Latest update February 15th, 2025 6:20 AM
Oct 01, 2012 Features / Columnists, Peeping Tom
It would be considered unconventional and blasphemous for the PPPC government to say anything contrary to the private sector being the engine of economic growth. The private sector has the government “locked”.
And yet this is the same PPPC government which twenty years ago rode to power and continues to ride into office on the backs of working class support and which during election time likes to remind the poor that it is committed to their interests.
For twenty years, the private sector has asked for benefits and gotten these benefits. Some companies even got concessions which it was later discovered were not fully compliant with the law. The concessions were not withdrawn; the laws were amended to bring them in compliance with the concessions granted.
Such is the sway that the private sector in Guyana holds on the government. Whatever the private sector wants, especially the business community, it will get.
Flour prices have risen by 6 percent as a result of higher acquisition costs. No one can expect the local flour mill to absorb higher acquisition costs. Their operations are bulk operations and therefore it is logical that they will have to pass on these costs.
But it’s unconscionable for bakeries that now face a mere 6 percent increase in the cost of their main raw material to pass on that cost to consumers. And you can bet that bread and pastry prices in some outlets are going to increase far more than 6 percent, when instead this increased cost for flour should have been absorbed by the bakeries and pastry makers.
The government has not said anything so far. It has not discouraged the bakeries from increasing their prices. It has not said that any increase would be unjustifiable given that it is only the price of flour prices that have been marginally increased and not the other costs for making flour- based products. It has also not tried to limit the degree to which bread prices are going to increase.
But gasoline prices at the pumps are now $229 per liter. The mini buses have not had a fare increase for years but yet every time fuel prices soar and transportation operators demand an increase they are told that this would not be allowed. They are threatened with regulation; the public is told not to pay any increase. A standoff ensues and the minibus operators lose. But you can bet your bottom dollar that when bread prices are increased, the government will not try to stop those increases.
At GUYEXPO the government continued to shower praises on the business community. For twenty years they have been doing this. The private sector has been described as the engine of economic growth. That may well be true but what about the workers?
If the private sector is the engine of economic growth, then the workers have to be the wheels of growth. Without the wheels moving, the vehicle of economic growth will go nowhere.
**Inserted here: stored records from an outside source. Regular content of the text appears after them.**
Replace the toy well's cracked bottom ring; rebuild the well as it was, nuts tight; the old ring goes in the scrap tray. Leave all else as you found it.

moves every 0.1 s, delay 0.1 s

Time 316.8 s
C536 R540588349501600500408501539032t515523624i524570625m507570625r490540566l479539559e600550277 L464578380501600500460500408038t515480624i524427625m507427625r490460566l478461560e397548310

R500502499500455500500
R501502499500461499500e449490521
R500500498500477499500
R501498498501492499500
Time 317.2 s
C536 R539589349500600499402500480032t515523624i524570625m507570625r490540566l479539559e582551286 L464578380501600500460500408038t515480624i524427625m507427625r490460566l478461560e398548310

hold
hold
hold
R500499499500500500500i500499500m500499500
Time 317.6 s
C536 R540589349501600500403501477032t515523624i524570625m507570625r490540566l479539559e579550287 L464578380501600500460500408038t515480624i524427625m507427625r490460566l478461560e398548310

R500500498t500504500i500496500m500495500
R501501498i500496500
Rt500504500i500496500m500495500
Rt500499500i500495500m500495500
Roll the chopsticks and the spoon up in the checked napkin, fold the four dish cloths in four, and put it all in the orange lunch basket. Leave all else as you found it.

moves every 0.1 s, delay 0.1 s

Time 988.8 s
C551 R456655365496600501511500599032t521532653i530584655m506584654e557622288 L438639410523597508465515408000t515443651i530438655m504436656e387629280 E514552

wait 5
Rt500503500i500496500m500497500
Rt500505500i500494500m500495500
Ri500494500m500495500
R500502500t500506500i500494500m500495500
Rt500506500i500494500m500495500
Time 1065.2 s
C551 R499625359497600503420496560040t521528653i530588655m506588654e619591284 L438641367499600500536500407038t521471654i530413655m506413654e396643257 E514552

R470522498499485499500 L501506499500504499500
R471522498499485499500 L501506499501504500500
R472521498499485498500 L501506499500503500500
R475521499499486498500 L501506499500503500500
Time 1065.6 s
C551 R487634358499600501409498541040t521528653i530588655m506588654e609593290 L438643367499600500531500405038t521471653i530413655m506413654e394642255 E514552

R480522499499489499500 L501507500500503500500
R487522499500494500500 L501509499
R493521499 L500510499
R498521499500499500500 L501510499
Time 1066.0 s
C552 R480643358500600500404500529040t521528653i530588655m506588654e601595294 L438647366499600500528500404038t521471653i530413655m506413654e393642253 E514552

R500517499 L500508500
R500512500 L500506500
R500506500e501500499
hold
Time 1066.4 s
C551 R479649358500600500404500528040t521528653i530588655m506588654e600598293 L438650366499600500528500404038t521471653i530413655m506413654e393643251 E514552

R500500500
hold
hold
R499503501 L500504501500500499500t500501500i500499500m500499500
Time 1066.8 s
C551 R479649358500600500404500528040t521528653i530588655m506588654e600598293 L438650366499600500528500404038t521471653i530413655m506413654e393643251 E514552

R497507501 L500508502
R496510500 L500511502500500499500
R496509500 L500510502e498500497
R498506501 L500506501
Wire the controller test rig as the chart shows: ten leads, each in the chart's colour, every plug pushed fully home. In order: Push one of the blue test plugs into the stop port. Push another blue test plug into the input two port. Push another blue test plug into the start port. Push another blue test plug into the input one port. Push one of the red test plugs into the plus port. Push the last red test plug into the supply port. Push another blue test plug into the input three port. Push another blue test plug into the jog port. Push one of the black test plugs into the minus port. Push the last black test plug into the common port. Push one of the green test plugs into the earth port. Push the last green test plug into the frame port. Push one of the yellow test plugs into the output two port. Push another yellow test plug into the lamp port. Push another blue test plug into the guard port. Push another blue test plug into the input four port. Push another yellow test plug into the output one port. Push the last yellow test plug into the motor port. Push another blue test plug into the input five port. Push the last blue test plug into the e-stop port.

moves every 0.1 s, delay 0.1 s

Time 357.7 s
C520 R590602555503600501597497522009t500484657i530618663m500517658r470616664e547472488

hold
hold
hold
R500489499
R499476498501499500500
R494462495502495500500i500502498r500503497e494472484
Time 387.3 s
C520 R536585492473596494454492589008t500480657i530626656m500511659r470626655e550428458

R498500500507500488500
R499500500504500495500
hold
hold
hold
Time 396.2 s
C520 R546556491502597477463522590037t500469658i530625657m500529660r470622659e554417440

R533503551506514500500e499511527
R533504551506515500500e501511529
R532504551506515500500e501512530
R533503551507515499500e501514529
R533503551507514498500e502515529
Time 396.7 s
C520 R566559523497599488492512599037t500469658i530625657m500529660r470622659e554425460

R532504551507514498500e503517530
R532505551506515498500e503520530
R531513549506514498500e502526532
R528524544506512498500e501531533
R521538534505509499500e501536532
Yet while the government is often willing to bend over backwards to help the business community, it seems unwilling to deal with the problems of wages which are so central to the survival of workers.
Part of the problem may be due to the attitude of the representative organizations for workers and for unions in Guyana but at the least one would have expected that the government would have taken a far more compassionate stance when it comes to the interests of workers.
The government of course cannot increase wages to the point that it becomes a drag on productivity and inflation. But at least establish a living wage and work progressively towards narrowing the gap between existing wages and that living wage.
The government cannot be expected to withdraw concessions that it has given to the business community. This would be acting in bad faith and send a wrong signal. But at least the government can link concessions to job creation and towards verified reinvestment of profits in the economy.
The government needs large scale mining but at least it can limit the number of mining concessions it gives to medium and large scale miners and increase the number of concessions “lotteried” to individuals. Instead of a mere forty persons drawing a lottery for mining claims, there should be four hundred each year.
There is a one lap top per family initiative. Well how about one house lot per family initiative. There are some families in which father, adult son and adult daughter are each owning house lots and all in the same scheme. There are cases where one person applies for a house lot and then the common law husband or wife applies for another house lot. In the meantime, the poor worker in need of a house lot has to wait his turn.
It is good that there is a GUYEXPO to allow the rich businesses to showcase what they have but how about a jobs’ fair to allow for the unemployed to secure jobs? How about holding this fair in rural Guyana so that the thousands of young people who are unemployed can at least know what is available and have some chance of obtaining a job.
This will benefit the private sector too because as is known there are many contractors and other business people who are struggling today to find enough and suitable workers to the extent that some of them are contemplating importing skilled and unskilled labour.